Climbing a Tree, and Finding a Whole World
Around the age of 10 or 11 I lived in a home that was once a one-room school house in a rural part of upstate New York. By then our house had been updated and expanded and was effectively a split level.
We had a large back-yard and the house was surround on three sides by a dense forest. Woods where my brother and I built a tree house, set off on many adventures, and where, once, my brother drove an ATV and got lost. (He followed our dog back to the house, walking, leaving the vehicle abandoned for days until our family found it by walking a grid pattern through the forest.)
On the edge of our side yard, there was a large maple tree. A tree which grew for decades, with strong, thick, and sturdy branches. It is in this tree that I would climb, a small book bag slung over my shoulder, up into the higher boughs. I would brace my back against the trunk, straddling a strong branch, perched high above the ground overlooking the rooftop of our house. From here I was the king of the sky, secretly squirreled away amongst the rustling leaves. Summer winds would create a nice white noise, accompanied by the calls of local birds.

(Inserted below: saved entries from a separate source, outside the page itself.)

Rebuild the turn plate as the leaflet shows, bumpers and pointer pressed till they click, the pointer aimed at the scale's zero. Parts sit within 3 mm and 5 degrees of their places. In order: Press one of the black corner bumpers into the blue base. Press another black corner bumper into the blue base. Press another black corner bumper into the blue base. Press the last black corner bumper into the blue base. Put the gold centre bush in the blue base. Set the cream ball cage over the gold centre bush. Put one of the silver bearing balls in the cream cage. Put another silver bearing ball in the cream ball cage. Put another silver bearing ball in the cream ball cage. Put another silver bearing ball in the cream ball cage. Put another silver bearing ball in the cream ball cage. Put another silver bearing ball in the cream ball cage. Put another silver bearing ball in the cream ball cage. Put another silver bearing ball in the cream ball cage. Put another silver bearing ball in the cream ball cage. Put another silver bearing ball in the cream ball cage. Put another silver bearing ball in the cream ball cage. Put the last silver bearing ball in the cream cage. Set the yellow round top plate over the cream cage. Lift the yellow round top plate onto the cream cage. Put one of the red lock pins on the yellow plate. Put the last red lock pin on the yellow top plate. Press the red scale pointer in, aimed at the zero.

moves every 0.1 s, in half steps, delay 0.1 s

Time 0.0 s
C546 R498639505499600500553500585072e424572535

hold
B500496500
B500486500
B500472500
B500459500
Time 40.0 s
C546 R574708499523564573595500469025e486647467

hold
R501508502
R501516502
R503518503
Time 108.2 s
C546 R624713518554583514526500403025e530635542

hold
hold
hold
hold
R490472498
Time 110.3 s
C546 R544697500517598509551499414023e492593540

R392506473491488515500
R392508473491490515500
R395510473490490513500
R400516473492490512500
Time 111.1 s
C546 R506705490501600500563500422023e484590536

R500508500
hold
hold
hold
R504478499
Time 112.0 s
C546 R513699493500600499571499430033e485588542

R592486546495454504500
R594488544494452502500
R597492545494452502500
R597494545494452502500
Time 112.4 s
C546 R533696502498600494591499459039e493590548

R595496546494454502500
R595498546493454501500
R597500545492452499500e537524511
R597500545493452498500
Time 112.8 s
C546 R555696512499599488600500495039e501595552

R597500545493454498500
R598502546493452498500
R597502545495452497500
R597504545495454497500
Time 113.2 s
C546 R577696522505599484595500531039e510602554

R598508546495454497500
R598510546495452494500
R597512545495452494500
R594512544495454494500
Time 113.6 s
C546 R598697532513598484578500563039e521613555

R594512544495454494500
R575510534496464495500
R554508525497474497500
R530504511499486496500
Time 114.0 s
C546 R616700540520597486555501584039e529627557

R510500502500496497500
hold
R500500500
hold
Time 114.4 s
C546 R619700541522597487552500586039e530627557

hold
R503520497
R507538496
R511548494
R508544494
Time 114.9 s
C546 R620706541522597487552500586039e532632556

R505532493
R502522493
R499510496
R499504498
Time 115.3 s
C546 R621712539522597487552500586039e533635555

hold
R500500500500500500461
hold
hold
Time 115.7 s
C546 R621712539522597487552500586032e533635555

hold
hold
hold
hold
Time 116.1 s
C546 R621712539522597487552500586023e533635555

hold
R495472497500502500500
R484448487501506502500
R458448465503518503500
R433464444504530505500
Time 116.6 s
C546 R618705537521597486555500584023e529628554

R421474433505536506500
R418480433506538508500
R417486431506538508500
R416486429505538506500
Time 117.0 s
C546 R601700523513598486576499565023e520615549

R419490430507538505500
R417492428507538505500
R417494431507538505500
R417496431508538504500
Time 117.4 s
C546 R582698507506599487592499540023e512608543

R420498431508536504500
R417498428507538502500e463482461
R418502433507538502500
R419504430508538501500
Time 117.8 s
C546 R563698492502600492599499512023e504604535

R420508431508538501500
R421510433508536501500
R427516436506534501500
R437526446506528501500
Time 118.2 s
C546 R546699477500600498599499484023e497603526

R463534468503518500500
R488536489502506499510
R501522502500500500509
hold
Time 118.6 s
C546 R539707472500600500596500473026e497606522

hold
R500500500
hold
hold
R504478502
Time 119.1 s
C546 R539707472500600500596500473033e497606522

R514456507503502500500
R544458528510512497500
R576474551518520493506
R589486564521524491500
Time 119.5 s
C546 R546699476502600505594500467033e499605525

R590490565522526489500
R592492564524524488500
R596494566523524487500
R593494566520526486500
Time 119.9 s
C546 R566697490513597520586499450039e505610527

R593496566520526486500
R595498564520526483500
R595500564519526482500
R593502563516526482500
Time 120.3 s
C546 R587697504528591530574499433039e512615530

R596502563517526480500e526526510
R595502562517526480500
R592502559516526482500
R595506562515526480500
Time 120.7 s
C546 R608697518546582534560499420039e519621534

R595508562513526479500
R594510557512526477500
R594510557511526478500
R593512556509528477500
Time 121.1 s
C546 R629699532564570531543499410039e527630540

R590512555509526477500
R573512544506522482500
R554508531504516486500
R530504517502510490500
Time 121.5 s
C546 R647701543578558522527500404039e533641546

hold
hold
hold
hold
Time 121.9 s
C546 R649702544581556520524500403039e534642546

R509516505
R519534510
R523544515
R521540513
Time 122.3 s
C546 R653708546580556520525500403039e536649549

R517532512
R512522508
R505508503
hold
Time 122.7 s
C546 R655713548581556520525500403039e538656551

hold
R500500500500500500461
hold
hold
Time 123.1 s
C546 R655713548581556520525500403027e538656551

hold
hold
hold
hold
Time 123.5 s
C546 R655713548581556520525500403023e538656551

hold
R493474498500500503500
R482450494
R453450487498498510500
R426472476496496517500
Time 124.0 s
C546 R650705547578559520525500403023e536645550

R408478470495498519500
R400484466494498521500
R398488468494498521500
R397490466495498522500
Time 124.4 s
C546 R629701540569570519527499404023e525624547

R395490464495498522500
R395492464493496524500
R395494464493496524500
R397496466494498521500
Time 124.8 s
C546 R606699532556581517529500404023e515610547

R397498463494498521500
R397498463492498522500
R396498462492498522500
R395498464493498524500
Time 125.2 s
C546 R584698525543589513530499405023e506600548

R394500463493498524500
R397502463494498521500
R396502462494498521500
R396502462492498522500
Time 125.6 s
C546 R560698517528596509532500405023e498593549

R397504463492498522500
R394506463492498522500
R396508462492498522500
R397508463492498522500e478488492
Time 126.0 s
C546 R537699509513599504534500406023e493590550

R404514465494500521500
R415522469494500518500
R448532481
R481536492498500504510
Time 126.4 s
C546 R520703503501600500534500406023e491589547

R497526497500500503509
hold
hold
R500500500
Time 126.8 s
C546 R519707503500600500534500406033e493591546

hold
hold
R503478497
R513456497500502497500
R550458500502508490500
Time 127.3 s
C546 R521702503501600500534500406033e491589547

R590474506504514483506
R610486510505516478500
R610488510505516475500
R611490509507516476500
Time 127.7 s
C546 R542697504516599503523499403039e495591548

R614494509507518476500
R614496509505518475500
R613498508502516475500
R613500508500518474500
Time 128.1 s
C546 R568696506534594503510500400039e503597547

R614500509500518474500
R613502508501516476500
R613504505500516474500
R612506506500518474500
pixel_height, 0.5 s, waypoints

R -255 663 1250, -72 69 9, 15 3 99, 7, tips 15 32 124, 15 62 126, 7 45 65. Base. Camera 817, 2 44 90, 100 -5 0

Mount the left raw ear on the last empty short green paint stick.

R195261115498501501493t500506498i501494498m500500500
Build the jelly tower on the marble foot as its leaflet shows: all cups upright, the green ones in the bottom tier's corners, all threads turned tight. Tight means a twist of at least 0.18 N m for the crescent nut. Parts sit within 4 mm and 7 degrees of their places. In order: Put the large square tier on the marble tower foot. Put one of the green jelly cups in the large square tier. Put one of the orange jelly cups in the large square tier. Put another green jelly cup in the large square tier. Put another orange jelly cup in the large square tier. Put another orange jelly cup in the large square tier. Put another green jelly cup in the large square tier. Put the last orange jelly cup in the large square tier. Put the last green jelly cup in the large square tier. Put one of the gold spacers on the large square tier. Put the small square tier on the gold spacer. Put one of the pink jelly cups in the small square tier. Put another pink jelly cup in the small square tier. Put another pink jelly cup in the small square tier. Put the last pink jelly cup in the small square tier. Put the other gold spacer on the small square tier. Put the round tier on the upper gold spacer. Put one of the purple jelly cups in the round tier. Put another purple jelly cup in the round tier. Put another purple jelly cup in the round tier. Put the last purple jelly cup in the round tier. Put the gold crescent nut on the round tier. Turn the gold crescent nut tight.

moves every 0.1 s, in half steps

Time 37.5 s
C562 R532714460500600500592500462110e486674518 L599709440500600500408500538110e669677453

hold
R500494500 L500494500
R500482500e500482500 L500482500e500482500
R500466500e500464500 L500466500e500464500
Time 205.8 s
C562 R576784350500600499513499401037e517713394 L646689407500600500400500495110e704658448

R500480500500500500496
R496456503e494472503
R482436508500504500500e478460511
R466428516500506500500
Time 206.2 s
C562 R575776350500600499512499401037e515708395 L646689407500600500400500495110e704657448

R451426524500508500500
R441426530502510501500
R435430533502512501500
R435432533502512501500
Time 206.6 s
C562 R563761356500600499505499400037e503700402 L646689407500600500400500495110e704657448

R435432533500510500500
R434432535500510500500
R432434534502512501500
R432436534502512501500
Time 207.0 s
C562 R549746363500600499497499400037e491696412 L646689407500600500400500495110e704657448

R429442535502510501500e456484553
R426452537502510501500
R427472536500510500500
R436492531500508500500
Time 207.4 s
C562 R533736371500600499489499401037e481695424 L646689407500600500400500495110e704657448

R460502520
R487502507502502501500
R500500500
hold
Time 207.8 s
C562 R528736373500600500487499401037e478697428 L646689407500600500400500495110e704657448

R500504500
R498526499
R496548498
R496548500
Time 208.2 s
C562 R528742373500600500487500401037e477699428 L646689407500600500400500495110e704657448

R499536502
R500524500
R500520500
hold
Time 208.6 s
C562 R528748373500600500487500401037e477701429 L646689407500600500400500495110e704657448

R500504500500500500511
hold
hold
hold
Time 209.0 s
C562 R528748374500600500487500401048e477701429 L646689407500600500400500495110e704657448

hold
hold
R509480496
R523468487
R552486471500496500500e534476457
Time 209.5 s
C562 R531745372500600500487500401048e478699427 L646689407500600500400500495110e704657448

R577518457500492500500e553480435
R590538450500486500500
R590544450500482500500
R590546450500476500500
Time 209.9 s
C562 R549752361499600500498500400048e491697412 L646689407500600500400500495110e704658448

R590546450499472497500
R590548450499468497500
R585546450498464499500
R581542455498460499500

I would sit in that tree for hours and read. Ambitiously, I would scale the reaches with multiple books in my bag, consuming page after page of biographies about George Washington Carver or Helen Keller, reading Asimov and Stephen King, discovering Charles Dickens' land of Oliver Twist.
Research shows that our perception of good food and fine wine is greatly influenced by atmosphere. When we are surrounded by friends and family for a special occasion, the meal we have at the nice restaurant in town is greatly enhanced by the mood we are in. I believe this to be true. I think it is also true about how we perceive a book we read or music we listen to or a movie we watch. As an example, Action Jackson certainly didn't win any awards, but to my wife and I, it is one of our favorites, as it was the movie we saw on our first date.
There is a fondness about the topics I explored sitting in that tree that is hard to recreate. The whole world was yet to be discovered, and I was learning and exploring through those books.
Last summer we planted a 16 foot willow tree in our back yard. It's more than a sapling, but far from the large tree this will eventually grow into. My oldest daughter grew rather excited when we told her we were having this tree planted. Once she saw it she said, "I wish it were much bigger. I'd like to climb up into that tree and read a book."
I couldn't help but smile a little when I replied, "I know exactly what you mean, Allison".